For a long time, my entire sense of progress (and self-worth) was tied to a to-do list.
Every day started with it.
Every day ended with it.
And if I hadn't crossed enough off — the day felt wasted.
It didn't matter if I'd had a great conversation with a client.
Or made an important decision for the business.
Or been genuinely present with my family that evening.
If the list wasn't shrinking, I felt behind.
And the brutal truth about a to-do list?
It never shrinks.
You cross one thing off and two more appear.
It's a game you can never win.
And I was playing it every single day.
The exhaustion wasn't just physical.
It was the constant feeling of never being enough.
Never doing enough.
Never getting on top of it.
My wife could see it.
My team could feel it.
And deep down, I knew something had to change.
So I stopped measuring my days by what I got done.
And I started asking a different question at the end of each day:
Did I show up as the person I wanted to be today?
Was I present with my family?
Did I lead my team well?
Did I make progress on what actually matters?

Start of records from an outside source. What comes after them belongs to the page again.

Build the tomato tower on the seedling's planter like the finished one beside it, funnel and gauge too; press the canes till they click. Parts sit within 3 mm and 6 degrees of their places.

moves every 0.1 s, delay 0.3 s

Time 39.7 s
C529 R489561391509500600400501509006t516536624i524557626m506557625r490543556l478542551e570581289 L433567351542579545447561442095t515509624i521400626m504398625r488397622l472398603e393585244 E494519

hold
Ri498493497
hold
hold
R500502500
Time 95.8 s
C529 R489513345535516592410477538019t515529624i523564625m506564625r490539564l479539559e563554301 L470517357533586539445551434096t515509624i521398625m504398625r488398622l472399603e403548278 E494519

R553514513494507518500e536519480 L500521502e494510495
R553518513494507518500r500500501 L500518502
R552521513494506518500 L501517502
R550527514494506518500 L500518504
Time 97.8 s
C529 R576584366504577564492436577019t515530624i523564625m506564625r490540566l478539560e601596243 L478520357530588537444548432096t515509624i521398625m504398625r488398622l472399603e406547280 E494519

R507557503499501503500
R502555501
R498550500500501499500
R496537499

Did I take care of myself?
That shift sounds simple.
But it changed everything.
The to-do list didn't disappear. But it stopped owning me.
I became calmer.
More focused.
More intentional about where my time and energy actually went.
And ironically — the business moved faster.
Because I stopped being busy and started being deliberate.
So if you're measuring your days by how much you got done —
And it never feels like enough —
Try asking a different question tonight.
Not "what did I tick off?"
But "did I show up as the person I wanted to be today?"
It's a better measure of a life well lived.